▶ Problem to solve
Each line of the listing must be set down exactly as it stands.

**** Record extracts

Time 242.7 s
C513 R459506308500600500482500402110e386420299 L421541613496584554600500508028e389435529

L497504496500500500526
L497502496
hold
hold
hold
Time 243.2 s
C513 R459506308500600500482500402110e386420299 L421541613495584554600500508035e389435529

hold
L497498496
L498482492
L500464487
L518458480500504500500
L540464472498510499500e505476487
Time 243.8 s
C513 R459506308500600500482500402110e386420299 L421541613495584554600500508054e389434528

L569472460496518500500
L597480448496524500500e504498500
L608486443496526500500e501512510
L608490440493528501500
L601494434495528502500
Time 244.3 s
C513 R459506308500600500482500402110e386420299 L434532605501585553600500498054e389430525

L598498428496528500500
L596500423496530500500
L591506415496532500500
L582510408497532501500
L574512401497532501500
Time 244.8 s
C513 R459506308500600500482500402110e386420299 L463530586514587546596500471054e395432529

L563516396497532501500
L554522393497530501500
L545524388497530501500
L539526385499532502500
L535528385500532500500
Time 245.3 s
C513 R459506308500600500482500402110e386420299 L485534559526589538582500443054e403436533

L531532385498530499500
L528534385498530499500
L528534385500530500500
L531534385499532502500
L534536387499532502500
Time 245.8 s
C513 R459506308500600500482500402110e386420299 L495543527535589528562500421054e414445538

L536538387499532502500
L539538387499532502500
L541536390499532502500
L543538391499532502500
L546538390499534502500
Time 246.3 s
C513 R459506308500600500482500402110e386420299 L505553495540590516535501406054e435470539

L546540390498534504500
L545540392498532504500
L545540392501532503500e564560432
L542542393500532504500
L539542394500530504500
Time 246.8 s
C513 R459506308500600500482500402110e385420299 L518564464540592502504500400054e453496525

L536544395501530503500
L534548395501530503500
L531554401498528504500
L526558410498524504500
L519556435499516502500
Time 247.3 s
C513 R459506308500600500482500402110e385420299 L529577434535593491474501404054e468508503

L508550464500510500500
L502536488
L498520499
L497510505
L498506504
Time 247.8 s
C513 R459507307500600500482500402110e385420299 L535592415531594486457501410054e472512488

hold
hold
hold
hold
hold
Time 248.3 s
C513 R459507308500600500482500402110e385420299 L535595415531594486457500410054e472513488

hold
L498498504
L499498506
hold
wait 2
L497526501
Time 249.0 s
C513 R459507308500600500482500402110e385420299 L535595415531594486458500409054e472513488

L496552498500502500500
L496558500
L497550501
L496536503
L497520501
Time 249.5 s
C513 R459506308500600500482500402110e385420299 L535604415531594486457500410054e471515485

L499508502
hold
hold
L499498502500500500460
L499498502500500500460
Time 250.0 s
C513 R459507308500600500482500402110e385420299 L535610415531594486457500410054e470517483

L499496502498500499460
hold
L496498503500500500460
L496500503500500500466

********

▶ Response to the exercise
Time 242.7 s
C513 R459506308500600500482500402110e386420299 L421541613496584554600500508028e389435529

L497504496500500500526
L497502496
hold
hold
hold
Time 243.2 s
C513 R459506308500600500482500402110e386420299 L421541613495584554600500508035e389435529

hold
L497498496
L498482492
L500464487
L518458480500504500500
L540464472498510499500e505476487
Time 243.8 s
C513 R459506308500600500482500402110e386420299 L421541613495584554600500508054e389434528

L569472460496518500500
L597480448496524500500e504498500
L608486443496526500500e501512510
L608490440493528501500
L601494434495528502500
Time 244.3 s
C513 R459506308500600500482500402110e386420299 L434532605501585553600500498054e389430525

L598498428496528500500
L596500423496530500500
L591506415496532500500
L582510408497532501500
L574512401497532501500
Time 244.8 s
C513 R459506308500600500482500402110e386420299 L463530586514587546596500471054e395432529

L563516396497532501500
L554522393497530501500
L545524388497530501500
L539526385499532502500
L535528385500532500500
Time 245.3 s
C513 R459506308500600500482500402110e386420299 L485534559526589538582500443054e403436533

L531532385498530499500
L528534385498530499500
L528534385500530500500
L531534385499532502500
L534536387499532502500
Time 245.8 s
C513 R459506308500600500482500402110e386420299 L495543527535589528562500421054e414445538

L536538387499532502500
L539538387499532502500
L541536390499532502500
L543538391499532502500
L546538390499534502500
Time 246.3 s
C513 R459506308500600500482500402110e386420299 L505553495540590516535501406054e435470539

L546540390498534504500
L545540392498532504500
L545540392501532503500e564560432
L542542393500532504500
L539542394500530504500
Time 246.8 s
C513 R459506308500600500482500402110e385420299 L518564464540592502504500400054e453496525

L536544395501530503500
L534548395501530503500
L531554401498528504500
L526558410498524504500
L519556435499516502500
Time 247.3 s
C513 R459506308500600500482500402110e385420299 L529577434535593491474501404054e468508503

L508550464500510500500
L502536488
L498520499
L497510505
L498506504
Time 247.8 s
C513 R459507307500600500482500402110e385420299 L535592415531594486457501410054e472512488

hold
hold
hold
hold
hold
Time 248.3 s
C513 R459507308500600500482500402110e385420299 L535595415531594486457500410054e472513488

hold
L498498504
L499498506
hold
wait 2
L497526501
Time 249.0 s
C513 R459507308500600500482500402110e385420299 L535595415531594486458500409054e472513488

L496552498500502500500
L496558500
L497550501
L496536503
L497520501
Time 249.5 s
C513 R459506308500600500482500402110e385420299 L535604415531594486457500410054e471515485

L499508502
hold
hold
L499498502500500500460
L499498502500500500460
Time 250.0 s
C513 R459507308500600500482500402110e385420299 L535610415531594486457500410054e470517483

L499496502498500499460
hold
L496498503500500500460
L496500503500500500466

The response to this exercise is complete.